脊柱管狭窄症とは、腰椎部の神経組織が脊柱管内で圧迫される病態で、多くの場合中高年になって発症します。

疾患としては比較的新しいもので以前は「高齢者の坐骨神経痛」と呼ばれていました。

症状

主な症状は、
・間欠跛行(歩行などで下肢に負荷がかかると次第にしびれ・痛みなどが起こるが休息するとまた歩行が可能になる)
・坐骨神経痛
・下肢の筋力低下や感覚障害
・会陰部の異常感覚や失禁

などが挙げられます。

原因

原因としては、腰椎を構成する諸要素の退行性変化(多くの場合加齢変化)が狭窄(脊柱管が狭くなる)を生じさせます。

加齢による椎間板内の水分量やクッション性の低下や、椎間板の膨隆脊柱管周囲の靭帯椎間関節の変形骨棘骨増殖などたくさんの要素が脊柱管狭窄状態を作り出す原因となります。

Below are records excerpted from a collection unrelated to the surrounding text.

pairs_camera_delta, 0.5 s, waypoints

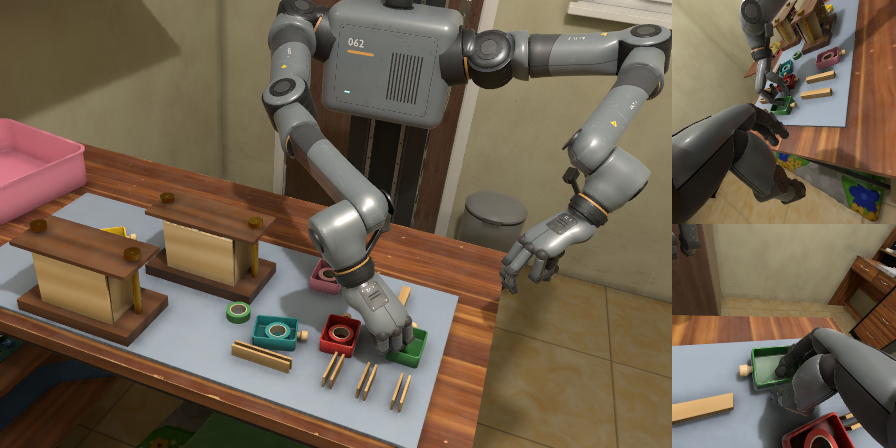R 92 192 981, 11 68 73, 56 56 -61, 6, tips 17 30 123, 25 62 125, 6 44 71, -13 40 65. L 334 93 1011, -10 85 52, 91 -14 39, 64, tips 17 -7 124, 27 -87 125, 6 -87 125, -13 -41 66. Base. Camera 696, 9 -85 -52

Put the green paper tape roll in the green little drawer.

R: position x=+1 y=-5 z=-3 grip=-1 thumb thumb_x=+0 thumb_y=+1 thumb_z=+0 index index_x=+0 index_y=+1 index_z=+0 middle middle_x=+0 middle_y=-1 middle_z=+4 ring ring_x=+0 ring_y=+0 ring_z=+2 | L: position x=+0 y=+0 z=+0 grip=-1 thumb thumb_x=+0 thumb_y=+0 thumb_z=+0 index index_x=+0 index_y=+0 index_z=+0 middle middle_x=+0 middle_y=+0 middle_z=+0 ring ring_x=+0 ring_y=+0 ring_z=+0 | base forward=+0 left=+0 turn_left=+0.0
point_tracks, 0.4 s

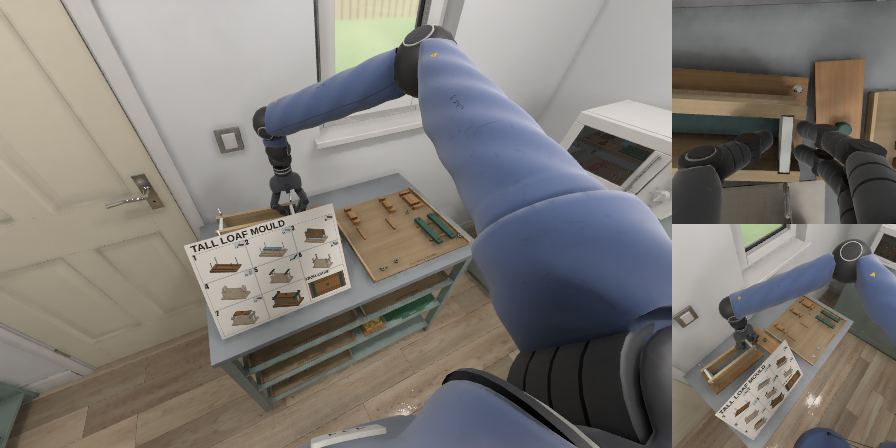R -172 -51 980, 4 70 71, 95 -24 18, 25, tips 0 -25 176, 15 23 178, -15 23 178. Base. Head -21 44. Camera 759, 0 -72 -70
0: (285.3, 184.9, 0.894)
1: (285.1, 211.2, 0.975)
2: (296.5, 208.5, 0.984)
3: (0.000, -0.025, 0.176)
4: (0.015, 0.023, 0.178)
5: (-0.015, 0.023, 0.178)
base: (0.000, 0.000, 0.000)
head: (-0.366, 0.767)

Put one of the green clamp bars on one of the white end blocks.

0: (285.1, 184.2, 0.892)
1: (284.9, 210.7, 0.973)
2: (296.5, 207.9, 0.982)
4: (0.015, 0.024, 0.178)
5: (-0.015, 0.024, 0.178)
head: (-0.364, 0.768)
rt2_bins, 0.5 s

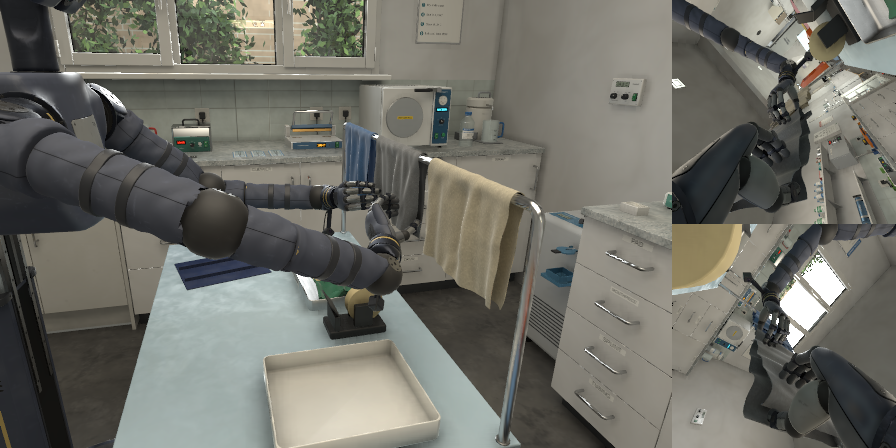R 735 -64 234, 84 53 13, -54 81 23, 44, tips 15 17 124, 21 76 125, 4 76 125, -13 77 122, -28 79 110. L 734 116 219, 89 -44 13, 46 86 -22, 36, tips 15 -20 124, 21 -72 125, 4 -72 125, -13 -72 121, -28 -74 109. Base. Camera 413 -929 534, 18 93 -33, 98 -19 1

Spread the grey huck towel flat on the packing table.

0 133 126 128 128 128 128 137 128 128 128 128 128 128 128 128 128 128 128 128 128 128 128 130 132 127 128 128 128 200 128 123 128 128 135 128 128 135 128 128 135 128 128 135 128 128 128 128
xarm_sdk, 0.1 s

また、変形性腰椎症やすべり症、椎間板ヘルニア、外傷による術後などさまざまなケースがあります。

日常生活にも左右される

前述のように神経性の間欠跛行が主な症状で、立ち仕事や歩行などで悪化するため、日常生活や仕事での活動性の程度によっても重症度は左右されます。

個人差も大きい

また、退行性変化の程度には個人差が大きく、脊柱管の広さなどが関係しています。

もともと広い場合には退行性変化が高度でも発症しにくく、狭い場合にはわずかの退行性変化でも発症します。

検査・診断

検査・診断は、間欠跛行があるかどうか、姿勢によって症状が変化するか、腰椎の可動性や下肢の神経症状、日常生活動作などで診断します。

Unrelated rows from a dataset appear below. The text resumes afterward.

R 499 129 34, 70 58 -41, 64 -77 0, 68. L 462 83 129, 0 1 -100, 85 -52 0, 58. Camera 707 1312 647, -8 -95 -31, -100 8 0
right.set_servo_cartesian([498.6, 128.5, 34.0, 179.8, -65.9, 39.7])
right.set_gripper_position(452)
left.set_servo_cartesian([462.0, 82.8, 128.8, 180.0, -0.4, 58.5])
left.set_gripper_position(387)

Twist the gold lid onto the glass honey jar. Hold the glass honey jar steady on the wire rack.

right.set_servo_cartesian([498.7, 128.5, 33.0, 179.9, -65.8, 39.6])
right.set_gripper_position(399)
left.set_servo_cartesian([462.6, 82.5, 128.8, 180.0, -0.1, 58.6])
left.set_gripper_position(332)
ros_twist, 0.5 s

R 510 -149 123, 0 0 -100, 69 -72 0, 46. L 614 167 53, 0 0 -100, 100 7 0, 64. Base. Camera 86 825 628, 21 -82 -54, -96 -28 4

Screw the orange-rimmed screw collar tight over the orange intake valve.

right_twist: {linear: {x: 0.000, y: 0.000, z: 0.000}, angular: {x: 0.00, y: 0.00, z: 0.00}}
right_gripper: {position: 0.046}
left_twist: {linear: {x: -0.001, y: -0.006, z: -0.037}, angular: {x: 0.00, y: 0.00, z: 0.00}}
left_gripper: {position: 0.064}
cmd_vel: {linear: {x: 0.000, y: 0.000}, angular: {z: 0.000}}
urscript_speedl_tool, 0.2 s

レントゲン検査では腰椎の変性、MRIでは脊柱管狭窄の度合い、CTでは脊柱管の状態を把握します。

治療

治療法は、保存療法と手術療法があります。

保存療法は、生活指導・装具療法・理学療法・薬物療法・ブロック療法・運動療法などがあります。

保存療法が無効なケースでは手術療法を検討します。

運動療法では、腰椎周囲や下肢の筋力強化、周辺組織のストレッチや姿勢の改善などを念頭に行います。

また血流の改善を図るために痛みの出ない範囲で有酸素運動などを行います。